2. The Butcher - Stuart Jason, Pinnacle Books. This was one of my favorites until I noticed the pattern, and the fact that some books would have entire chapters lifted from previous books with a few names changed! This was an Executioner variant, with the novel twist that the badass antihero was a former Mafia goon himself. He’d gotten sick of all the crime and quit the mob. But nobody quits the Mafia, you say? Of course not, which mean that our hero not only had to carry out international spy missions for the government, but also had to fend off Mafia torpedoes who were after the $100,000 dead-only price the mob put on his head (which was upped to $250,000 as the series moved on and inflation devalued the dollar). They usually showed up in the first chapter, got dispensed with, and then it was off to Angola or whereever. The Butcher was an expert shot with his Walther P-38 (equipped with a silencer “it was illegal for Jesus Christ himself to own”) and also used a switchblade and brass knuckles a lot. He usually had time to engage in some badass dialogue with the inept (and usually perverted) hitmen he “chilled,” and sometimes did outlandish feats like firing down the barrel of another guy’s gun or killing an ox with one brass-knuckled punch. The bad guys were always comically gruesome fiends, covered with pus-filled warts and such, and so sexually depraved they'd rape a rock heap if they thought there was a snake in it. Even though Butcher always came out on top, every book ended with him having “the bitter ashy taste of defeat on his tongue.” Oddly, some of these books had a picture of a real guy on the cover instead of artwork. Wonder what that guy's doing now. Probably sitting in some nursing home telling people "I used to be The Butcher!"

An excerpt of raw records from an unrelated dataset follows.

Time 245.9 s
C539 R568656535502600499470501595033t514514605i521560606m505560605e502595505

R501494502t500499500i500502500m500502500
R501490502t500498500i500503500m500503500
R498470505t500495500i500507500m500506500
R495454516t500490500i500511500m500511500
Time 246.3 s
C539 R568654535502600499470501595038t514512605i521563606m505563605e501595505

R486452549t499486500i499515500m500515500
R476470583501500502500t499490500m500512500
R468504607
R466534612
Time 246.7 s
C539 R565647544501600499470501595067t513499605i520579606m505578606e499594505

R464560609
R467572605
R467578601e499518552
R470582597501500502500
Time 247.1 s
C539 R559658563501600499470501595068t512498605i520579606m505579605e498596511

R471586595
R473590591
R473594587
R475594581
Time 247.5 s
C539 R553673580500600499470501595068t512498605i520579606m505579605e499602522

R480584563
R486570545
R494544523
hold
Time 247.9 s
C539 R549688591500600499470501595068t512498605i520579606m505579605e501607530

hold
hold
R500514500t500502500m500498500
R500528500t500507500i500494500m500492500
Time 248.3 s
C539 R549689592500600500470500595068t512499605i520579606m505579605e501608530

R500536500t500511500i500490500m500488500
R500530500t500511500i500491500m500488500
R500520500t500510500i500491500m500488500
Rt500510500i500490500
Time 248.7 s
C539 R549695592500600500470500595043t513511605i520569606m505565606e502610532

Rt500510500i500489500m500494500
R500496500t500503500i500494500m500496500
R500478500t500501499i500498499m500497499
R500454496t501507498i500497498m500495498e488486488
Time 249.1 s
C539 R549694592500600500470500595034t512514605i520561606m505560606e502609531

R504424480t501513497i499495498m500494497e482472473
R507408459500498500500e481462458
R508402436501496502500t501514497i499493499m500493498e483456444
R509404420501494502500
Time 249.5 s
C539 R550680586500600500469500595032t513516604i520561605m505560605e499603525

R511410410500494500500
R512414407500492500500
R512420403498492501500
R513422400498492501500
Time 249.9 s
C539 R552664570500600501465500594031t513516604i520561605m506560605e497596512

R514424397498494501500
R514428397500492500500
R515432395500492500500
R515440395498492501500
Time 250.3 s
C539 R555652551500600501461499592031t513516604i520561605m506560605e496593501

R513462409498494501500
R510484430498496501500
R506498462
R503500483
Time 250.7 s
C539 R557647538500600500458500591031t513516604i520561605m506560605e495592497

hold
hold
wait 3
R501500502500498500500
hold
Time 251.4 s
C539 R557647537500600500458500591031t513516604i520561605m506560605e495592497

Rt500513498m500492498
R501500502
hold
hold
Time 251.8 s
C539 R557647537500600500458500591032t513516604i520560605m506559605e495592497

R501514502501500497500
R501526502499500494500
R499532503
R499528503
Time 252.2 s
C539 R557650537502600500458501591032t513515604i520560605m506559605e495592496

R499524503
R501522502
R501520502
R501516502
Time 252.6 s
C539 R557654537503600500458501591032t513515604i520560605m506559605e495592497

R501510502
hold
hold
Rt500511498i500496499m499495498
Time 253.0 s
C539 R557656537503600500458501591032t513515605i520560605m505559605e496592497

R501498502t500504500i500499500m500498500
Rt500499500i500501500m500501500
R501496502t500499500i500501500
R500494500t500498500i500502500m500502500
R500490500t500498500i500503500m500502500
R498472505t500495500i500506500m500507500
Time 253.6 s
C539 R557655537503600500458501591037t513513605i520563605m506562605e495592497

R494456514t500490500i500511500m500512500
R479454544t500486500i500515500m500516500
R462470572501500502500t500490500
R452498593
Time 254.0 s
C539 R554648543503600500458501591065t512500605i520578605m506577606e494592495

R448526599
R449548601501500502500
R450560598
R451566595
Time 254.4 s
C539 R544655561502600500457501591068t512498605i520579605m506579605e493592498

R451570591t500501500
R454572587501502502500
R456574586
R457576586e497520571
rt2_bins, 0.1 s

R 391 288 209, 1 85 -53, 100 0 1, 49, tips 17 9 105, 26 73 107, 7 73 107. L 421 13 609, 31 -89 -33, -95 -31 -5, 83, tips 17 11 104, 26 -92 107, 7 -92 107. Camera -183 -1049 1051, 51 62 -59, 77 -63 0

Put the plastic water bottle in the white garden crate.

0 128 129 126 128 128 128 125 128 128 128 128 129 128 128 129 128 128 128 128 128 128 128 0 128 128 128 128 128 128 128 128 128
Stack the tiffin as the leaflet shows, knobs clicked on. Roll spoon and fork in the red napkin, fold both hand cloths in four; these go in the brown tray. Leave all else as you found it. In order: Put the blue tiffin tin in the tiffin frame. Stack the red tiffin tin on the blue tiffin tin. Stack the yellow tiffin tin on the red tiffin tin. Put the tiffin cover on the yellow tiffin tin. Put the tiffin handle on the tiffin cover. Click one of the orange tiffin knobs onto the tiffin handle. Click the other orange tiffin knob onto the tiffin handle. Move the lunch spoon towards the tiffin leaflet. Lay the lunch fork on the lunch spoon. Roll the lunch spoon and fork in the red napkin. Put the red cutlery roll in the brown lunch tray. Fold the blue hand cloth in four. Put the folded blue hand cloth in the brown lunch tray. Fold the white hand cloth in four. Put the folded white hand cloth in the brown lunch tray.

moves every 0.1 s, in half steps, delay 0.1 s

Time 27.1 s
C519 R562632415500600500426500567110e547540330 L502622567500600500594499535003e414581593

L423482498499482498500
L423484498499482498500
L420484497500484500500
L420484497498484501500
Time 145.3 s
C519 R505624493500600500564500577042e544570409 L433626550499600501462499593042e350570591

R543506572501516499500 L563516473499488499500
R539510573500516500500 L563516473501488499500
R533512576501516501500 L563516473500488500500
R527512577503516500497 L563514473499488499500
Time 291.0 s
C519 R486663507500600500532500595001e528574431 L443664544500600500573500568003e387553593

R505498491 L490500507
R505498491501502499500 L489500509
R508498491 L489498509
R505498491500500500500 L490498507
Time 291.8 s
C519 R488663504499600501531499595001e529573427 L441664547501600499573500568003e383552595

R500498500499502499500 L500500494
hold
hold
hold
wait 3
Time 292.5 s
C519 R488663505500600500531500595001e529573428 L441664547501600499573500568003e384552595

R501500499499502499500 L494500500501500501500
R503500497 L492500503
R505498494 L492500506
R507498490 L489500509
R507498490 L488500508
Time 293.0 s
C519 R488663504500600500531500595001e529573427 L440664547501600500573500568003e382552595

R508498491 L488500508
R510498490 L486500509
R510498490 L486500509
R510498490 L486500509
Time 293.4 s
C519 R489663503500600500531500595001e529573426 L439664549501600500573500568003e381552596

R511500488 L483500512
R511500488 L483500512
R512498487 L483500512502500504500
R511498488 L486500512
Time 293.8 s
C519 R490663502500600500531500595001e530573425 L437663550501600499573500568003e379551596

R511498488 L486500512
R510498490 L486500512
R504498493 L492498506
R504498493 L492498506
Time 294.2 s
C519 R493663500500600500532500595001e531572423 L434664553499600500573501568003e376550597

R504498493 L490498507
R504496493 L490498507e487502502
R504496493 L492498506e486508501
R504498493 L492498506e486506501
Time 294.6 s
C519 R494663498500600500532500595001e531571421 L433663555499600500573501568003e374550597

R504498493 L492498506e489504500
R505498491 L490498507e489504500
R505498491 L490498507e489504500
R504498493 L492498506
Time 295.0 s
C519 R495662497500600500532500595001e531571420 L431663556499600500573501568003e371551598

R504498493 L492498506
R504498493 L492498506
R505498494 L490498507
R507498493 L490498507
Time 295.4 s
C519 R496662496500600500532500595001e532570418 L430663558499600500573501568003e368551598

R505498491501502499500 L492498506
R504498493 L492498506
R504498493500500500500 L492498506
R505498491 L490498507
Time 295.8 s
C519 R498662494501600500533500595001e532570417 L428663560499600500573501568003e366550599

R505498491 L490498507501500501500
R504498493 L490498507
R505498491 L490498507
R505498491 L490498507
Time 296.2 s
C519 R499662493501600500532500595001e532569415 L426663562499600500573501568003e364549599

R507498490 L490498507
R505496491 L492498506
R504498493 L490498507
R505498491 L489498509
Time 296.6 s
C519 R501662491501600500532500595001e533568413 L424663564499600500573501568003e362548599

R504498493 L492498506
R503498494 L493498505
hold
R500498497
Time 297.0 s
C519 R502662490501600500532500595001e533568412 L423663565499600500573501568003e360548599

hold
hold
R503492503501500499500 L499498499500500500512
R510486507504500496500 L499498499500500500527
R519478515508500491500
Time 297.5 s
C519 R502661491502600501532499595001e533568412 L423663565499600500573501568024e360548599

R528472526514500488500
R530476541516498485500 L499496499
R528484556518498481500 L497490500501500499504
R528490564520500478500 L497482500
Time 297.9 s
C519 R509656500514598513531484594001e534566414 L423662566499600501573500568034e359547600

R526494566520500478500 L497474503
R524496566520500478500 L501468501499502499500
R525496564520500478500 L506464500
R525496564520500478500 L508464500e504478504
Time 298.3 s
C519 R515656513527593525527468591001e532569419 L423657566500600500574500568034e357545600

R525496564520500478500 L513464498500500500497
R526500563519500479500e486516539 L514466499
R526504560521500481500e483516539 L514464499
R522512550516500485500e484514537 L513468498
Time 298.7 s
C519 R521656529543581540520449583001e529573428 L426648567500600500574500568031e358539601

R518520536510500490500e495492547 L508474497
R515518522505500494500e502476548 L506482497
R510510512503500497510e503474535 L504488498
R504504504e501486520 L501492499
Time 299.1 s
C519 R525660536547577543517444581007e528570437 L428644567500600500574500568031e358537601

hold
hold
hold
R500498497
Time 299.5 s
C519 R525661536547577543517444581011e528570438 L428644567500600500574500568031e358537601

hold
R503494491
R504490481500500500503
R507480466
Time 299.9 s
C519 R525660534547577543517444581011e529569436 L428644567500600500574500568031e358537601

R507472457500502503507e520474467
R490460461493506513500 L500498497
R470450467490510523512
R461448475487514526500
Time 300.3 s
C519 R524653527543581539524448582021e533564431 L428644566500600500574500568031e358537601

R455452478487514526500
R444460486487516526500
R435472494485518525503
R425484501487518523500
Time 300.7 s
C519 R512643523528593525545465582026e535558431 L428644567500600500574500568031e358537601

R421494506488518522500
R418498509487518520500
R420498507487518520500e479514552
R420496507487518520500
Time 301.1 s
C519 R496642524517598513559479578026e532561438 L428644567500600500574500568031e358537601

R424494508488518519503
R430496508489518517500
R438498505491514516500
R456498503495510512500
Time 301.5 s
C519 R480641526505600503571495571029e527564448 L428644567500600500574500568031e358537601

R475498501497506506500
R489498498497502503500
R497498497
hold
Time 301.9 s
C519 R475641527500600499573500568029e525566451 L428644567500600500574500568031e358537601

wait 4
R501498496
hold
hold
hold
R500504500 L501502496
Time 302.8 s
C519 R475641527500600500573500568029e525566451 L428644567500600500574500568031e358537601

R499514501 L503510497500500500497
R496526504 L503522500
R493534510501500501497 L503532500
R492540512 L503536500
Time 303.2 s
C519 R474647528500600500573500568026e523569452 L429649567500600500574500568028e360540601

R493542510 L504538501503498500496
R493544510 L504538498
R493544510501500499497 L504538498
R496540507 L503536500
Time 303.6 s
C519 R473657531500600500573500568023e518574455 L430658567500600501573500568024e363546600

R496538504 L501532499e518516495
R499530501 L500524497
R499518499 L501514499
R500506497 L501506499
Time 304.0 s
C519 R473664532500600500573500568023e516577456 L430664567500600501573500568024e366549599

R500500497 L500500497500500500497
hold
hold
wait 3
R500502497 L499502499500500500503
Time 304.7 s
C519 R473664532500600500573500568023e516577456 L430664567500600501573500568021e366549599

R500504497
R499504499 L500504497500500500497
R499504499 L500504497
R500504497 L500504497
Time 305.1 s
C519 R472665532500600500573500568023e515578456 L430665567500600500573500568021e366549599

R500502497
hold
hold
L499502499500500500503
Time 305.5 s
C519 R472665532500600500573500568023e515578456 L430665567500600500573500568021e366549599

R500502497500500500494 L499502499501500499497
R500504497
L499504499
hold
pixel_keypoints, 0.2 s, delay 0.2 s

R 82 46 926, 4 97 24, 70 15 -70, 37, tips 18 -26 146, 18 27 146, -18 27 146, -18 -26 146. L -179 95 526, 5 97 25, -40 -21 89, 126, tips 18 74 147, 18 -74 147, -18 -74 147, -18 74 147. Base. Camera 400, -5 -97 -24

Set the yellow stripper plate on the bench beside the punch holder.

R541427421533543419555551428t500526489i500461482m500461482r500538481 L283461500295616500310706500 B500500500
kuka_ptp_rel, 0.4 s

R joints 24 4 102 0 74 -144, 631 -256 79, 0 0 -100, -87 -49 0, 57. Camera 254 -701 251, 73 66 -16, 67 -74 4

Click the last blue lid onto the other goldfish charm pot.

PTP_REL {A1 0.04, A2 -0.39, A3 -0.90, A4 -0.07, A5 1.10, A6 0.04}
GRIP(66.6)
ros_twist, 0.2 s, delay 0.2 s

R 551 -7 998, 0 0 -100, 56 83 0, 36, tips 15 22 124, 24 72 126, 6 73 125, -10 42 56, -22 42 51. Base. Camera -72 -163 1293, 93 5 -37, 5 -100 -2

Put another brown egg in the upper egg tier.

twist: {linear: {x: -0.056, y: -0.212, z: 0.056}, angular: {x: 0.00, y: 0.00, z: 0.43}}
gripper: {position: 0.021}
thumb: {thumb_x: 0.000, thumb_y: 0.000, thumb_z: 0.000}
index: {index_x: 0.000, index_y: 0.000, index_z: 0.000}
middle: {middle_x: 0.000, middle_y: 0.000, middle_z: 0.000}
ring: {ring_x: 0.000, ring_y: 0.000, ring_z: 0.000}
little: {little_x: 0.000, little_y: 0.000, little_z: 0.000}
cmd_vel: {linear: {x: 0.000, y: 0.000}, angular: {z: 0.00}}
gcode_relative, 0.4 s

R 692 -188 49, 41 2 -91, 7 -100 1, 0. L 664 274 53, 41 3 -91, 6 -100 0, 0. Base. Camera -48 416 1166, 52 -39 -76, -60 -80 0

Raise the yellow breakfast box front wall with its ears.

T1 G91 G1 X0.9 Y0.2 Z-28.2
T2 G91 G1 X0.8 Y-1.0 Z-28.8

3. .357 Vigilante - Ian Ludlow, Pinnacle Books. The movie Death Wish inspired almost as many of these series as The Executioner, and this short-lived series (a trilogy) was a standout. Written by a cash-needing college student Lee Goldberg, who went on to write for a bunch of TV series, these stories of “Mr. Jury” taking on neo-Nazis, child-pornographers, and criminal punks weren’t bad and sometimes winked at you, making you think they might be parodies of the genre, just a little bit.
4. Mondo - Anthony DeStefano, Manor Books. Extremely tough and hardboiled action about a maladjusted, misanthropic badass who’s a thief by profession but ends up killing people more often than not. As he battles ninjas and drug kingpins, our fiercely-alienated antihero takes a lot of abuse himself (even getting hooked on heroin while in captivity and having to go cold-turkey by chaining himself to a tree). Realistically grim and cold-blooded. It's highly obscure and I’ve only got one (Cocaine Kill) but may seek out others, because it was kinda impressive.
5. The Rat Bastards - John Mackie, Jove Books. Oh, how I loved the fucking Rat Bastards. It was impossible to tell one book from the other, but they were so violent, vulgar, and over the top that you couldn’t help but be a fan, if only for the reason that you got to take a book to school that had "Bastards" right there in the title. If they'd had a series called The Gun-Toting Motherfuckers I'd've been the happiest kid in the world. I always imagined the “Bastard Squad” show mentioned in The Young Ones show would be like this series. It’s basically a Dirty Dozen ripoff set in the Pacific theater of WWII, following a squad of criminal types who killed Japanese while they weren’t beating each other up, trying to find something to fuck, a place to take a dump, something to steal, or something to get drunk off of. They were cowards, lowlifes, goldbricks, thieves, and would frequently get badly wounded or killed( so you’d always get new replacement scumbags coming into the cast), but they sure perpetrated a lot of mindless violence. The books were so action-packed that there wasn’t really anything but action, which made them completely interchangeable. Only one book - where the boys got some R&R time and got in violent trouble amongst the civilian population in the form of whorehouse fights and such - was in any way different from the others, and the series continued to the end of the war. Trashy, reprehensible fun.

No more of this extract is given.